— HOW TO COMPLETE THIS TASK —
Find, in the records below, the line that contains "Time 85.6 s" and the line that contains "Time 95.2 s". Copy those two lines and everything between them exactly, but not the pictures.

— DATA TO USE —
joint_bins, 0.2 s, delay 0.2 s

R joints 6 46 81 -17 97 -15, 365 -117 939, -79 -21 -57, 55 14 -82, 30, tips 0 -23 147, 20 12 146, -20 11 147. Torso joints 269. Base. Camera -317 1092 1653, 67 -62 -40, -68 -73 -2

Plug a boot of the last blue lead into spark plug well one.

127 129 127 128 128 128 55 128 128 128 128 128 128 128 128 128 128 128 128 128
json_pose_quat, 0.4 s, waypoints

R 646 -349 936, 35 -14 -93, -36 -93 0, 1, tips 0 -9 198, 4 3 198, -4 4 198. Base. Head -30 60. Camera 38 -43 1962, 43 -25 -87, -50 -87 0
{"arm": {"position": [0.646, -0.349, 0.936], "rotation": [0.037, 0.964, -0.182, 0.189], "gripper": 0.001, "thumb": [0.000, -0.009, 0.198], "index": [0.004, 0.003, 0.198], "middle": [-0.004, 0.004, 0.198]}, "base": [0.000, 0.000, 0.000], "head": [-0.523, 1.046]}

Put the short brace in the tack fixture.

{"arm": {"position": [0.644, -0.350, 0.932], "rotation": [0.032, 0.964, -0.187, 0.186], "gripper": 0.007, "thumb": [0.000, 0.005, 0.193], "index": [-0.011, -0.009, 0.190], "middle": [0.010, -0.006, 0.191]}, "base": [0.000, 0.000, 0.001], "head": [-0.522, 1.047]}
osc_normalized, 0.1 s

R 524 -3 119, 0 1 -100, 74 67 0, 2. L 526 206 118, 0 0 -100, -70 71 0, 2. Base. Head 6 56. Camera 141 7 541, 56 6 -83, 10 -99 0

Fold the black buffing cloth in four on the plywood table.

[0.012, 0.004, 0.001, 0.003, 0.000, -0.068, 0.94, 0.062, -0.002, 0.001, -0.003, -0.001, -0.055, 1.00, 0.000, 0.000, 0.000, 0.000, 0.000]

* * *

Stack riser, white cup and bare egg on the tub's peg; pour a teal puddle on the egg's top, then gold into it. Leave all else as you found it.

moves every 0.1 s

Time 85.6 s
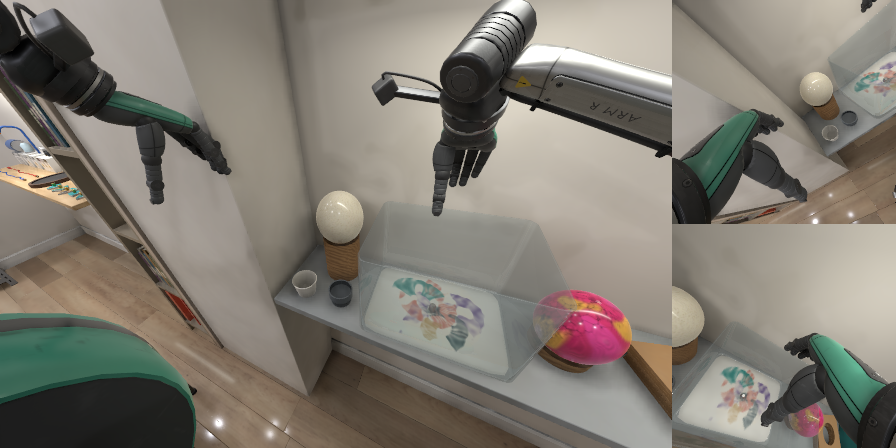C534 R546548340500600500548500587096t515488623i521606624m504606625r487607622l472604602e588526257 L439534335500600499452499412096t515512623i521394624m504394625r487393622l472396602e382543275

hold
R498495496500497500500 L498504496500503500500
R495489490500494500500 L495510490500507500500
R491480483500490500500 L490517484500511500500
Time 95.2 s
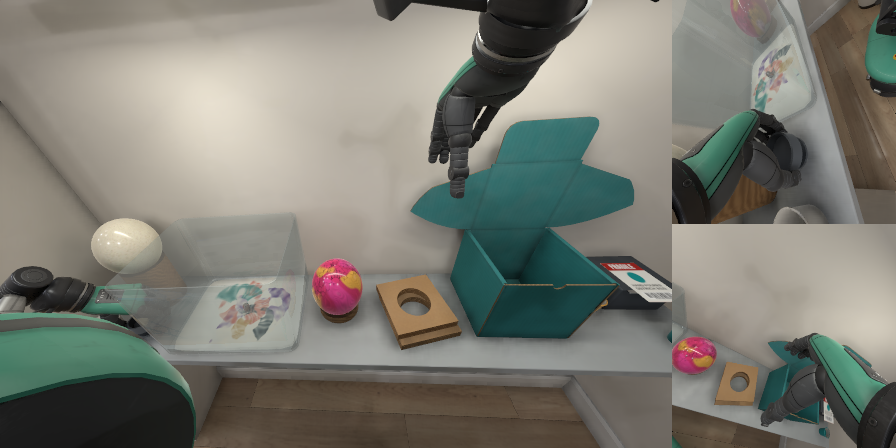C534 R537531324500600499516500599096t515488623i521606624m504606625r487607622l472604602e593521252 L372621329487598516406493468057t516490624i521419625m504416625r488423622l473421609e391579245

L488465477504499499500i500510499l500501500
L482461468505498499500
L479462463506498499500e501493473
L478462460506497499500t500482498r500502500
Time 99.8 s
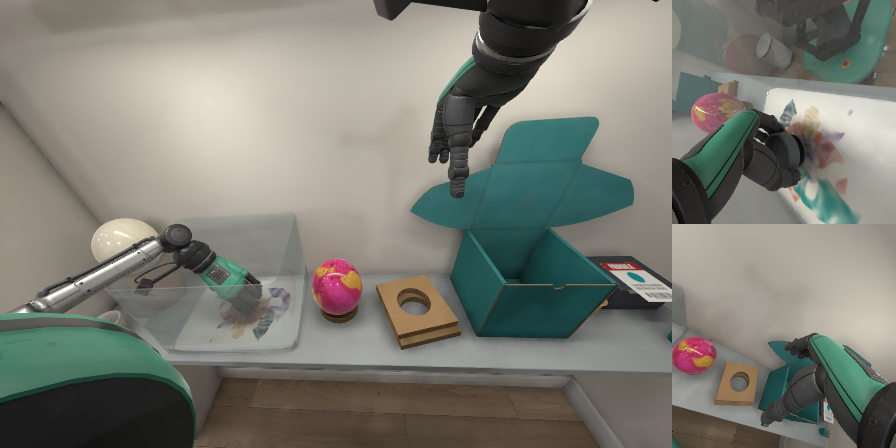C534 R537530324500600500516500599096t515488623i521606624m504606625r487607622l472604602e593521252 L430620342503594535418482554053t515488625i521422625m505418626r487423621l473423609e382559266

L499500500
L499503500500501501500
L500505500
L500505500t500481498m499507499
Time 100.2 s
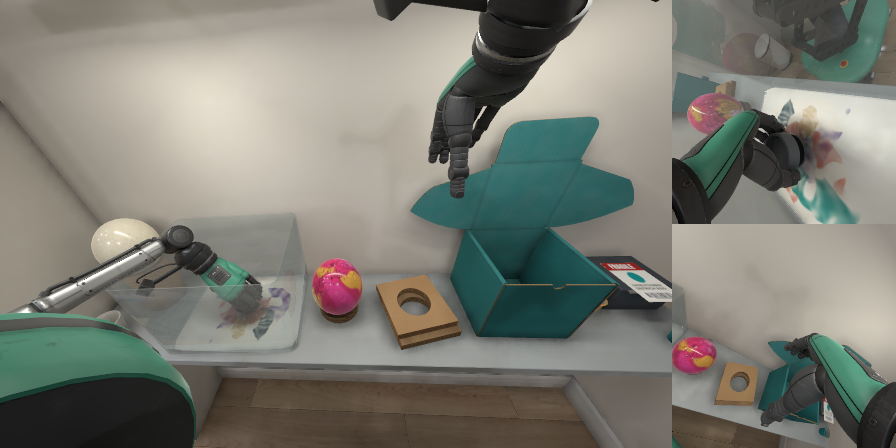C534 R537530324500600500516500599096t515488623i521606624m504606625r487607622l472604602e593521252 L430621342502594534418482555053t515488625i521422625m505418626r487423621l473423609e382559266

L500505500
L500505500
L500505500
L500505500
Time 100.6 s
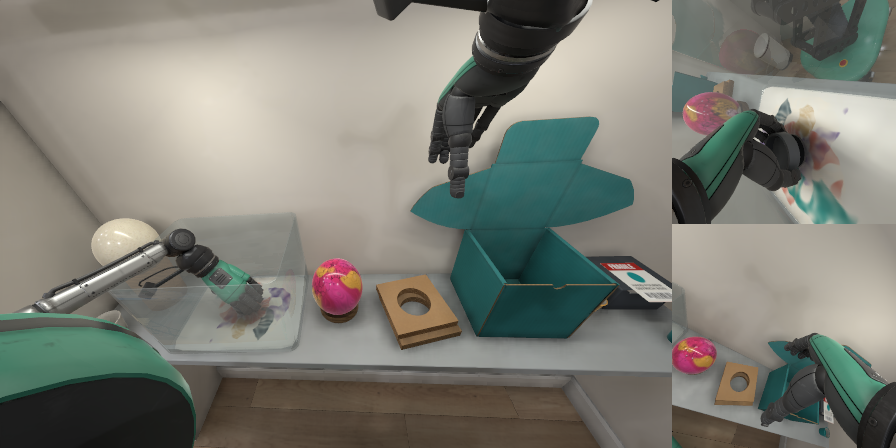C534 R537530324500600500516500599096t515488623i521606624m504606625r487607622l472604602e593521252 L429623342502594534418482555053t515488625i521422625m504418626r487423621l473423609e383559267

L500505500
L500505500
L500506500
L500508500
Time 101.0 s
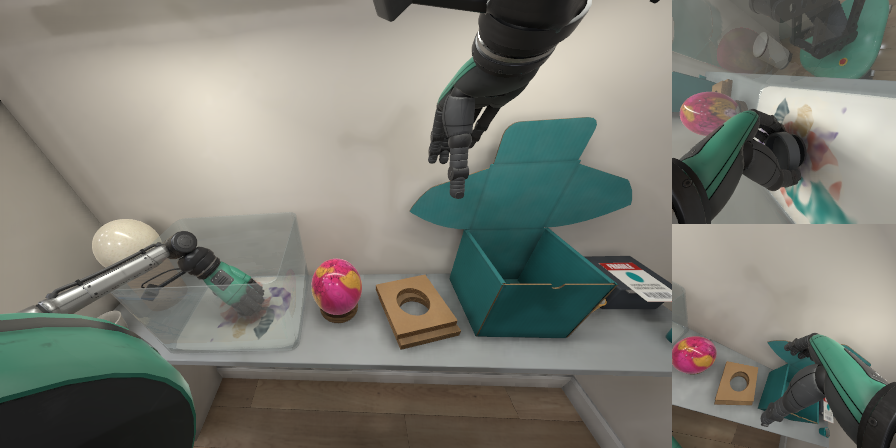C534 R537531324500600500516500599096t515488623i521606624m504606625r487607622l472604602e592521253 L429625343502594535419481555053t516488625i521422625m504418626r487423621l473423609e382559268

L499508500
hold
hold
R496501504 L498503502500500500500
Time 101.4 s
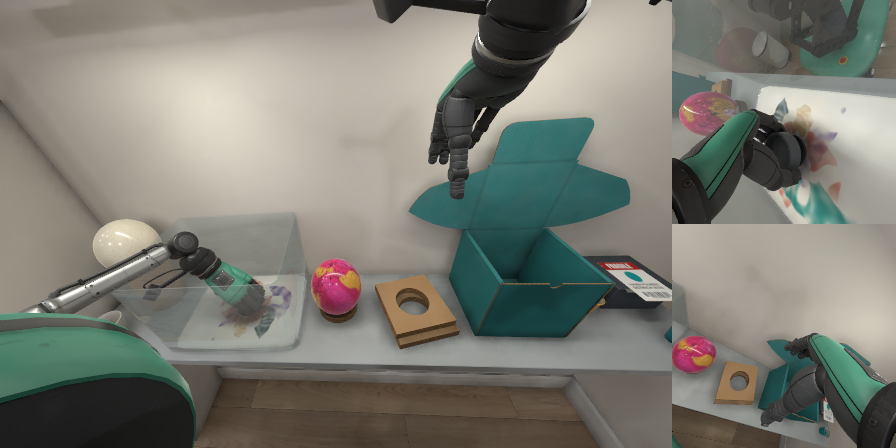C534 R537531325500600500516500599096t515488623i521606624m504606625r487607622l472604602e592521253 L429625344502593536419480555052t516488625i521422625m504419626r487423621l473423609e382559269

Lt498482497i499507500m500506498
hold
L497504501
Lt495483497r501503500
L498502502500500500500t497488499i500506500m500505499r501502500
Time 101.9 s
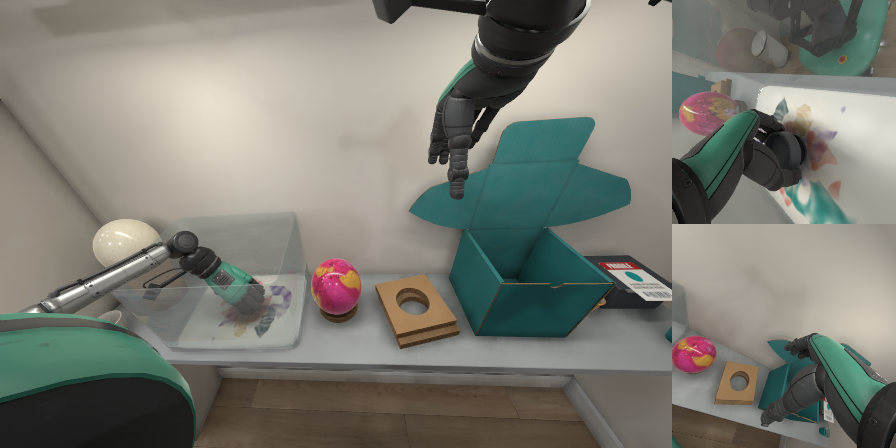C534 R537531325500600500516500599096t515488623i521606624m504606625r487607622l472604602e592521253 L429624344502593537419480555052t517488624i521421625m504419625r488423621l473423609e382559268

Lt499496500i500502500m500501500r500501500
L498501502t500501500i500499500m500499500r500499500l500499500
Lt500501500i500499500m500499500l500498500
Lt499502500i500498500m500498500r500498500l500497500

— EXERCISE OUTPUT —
Time 85.6 s
C534 R546548340500600500548500587096t515488623i521606624m504606625r487607622l472604602e588526257 L439534335500600499452499412096t515512623i521394624m504394625r487393622l472396602e382543275

hold
R498495496500497500500 L498504496500503500500
R495489490500494500500 L495510490500507500500
R491480483500490500500 L490517484500511500500
Time 95.2 s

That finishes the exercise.